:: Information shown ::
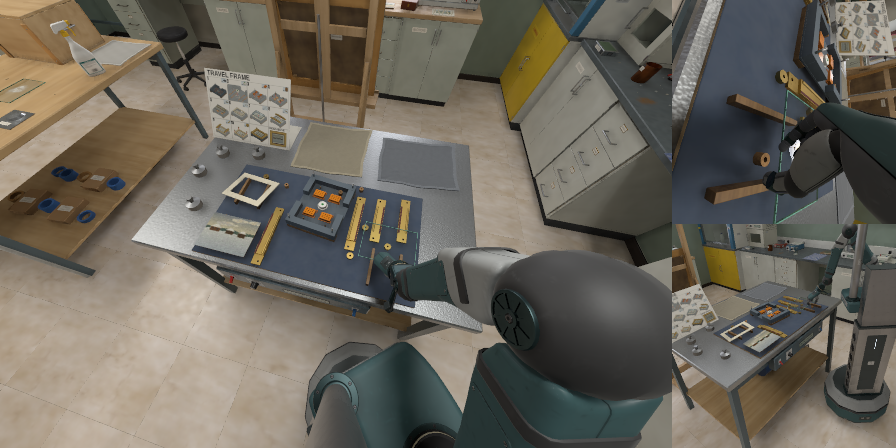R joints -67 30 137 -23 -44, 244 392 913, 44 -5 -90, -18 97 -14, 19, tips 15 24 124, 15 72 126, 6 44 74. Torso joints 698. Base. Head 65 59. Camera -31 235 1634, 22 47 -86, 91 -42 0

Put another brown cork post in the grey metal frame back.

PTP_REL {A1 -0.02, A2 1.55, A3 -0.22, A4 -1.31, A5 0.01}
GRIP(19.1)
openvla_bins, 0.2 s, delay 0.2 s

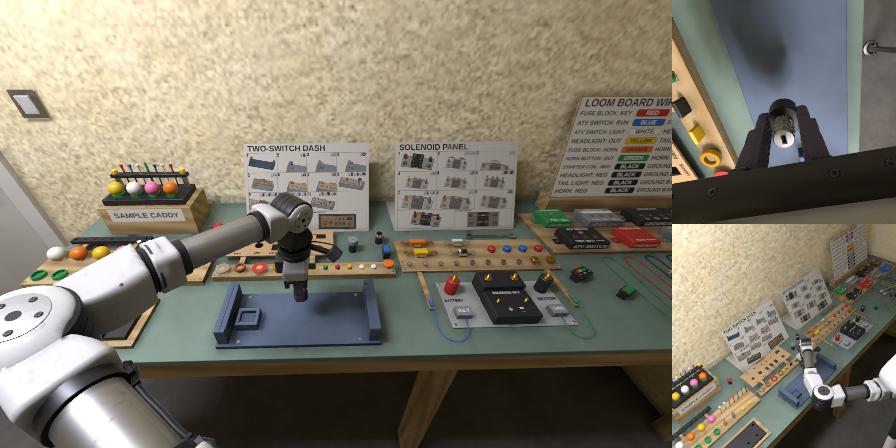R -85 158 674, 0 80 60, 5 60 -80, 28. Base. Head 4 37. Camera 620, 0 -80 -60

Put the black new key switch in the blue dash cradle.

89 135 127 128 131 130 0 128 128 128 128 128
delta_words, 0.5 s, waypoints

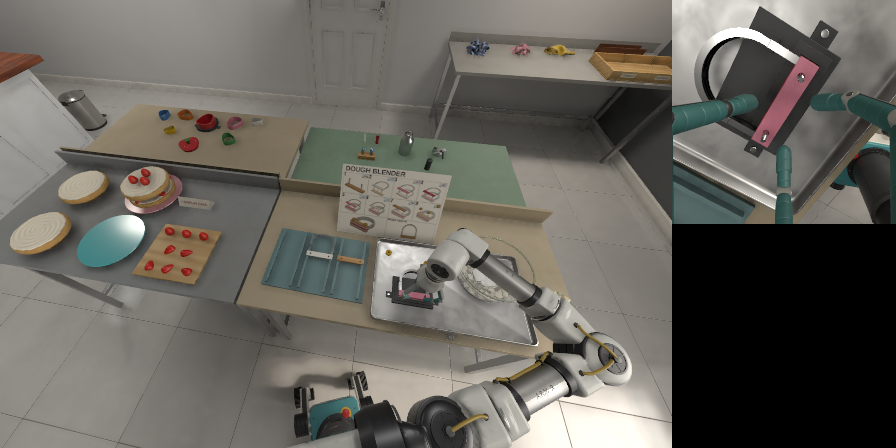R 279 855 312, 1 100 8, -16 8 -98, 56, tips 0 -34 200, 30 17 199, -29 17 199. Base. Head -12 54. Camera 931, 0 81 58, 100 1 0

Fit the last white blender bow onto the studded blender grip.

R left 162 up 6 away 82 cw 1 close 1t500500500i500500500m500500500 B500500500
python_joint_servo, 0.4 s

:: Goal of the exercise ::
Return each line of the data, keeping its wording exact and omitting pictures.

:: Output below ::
R joints -67 30 137 -23 -44, 244 392 913, 44 -5 -90, -18 97 -14, 19, tips 15 24 124, 15 72 126, 6 44 74. Torso joints 698. Base. Head 65 59. Camera -31 235 1634, 22 47 -86, 91 -42 0

Put another brown cork post in the grey metal frame back.

PTP_REL {A1 -0.02, A2 1.55, A3 -0.22, A4 -1.31, A5 0.01}
GRIP(19.1)
openvla_bins, 0.2 s, delay 0.2 s

R -85 158 674, 0 80 60, 5 60 -80, 28. Base. Head 4 37. Camera 620, 0 -80 -60

Put the black new key switch in the blue dash cradle.

89 135 127 128 131 130 0 128 128 128 128 128
delta_words, 0.5 s, waypoints

R 279 855 312, 1 100 8, -16 8 -98, 56, tips 0 -34 200, 30 17 199, -29 17 199. Base. Head -12 54. Camera 931, 0 81 58, 100 1 0

Fit the last white blender bow onto the studded blender grip.

R left 162 up 6 away 82 cw 1 close 1t500500500i500500500m500500500 B500500500
python_joint_servo, 0.4 s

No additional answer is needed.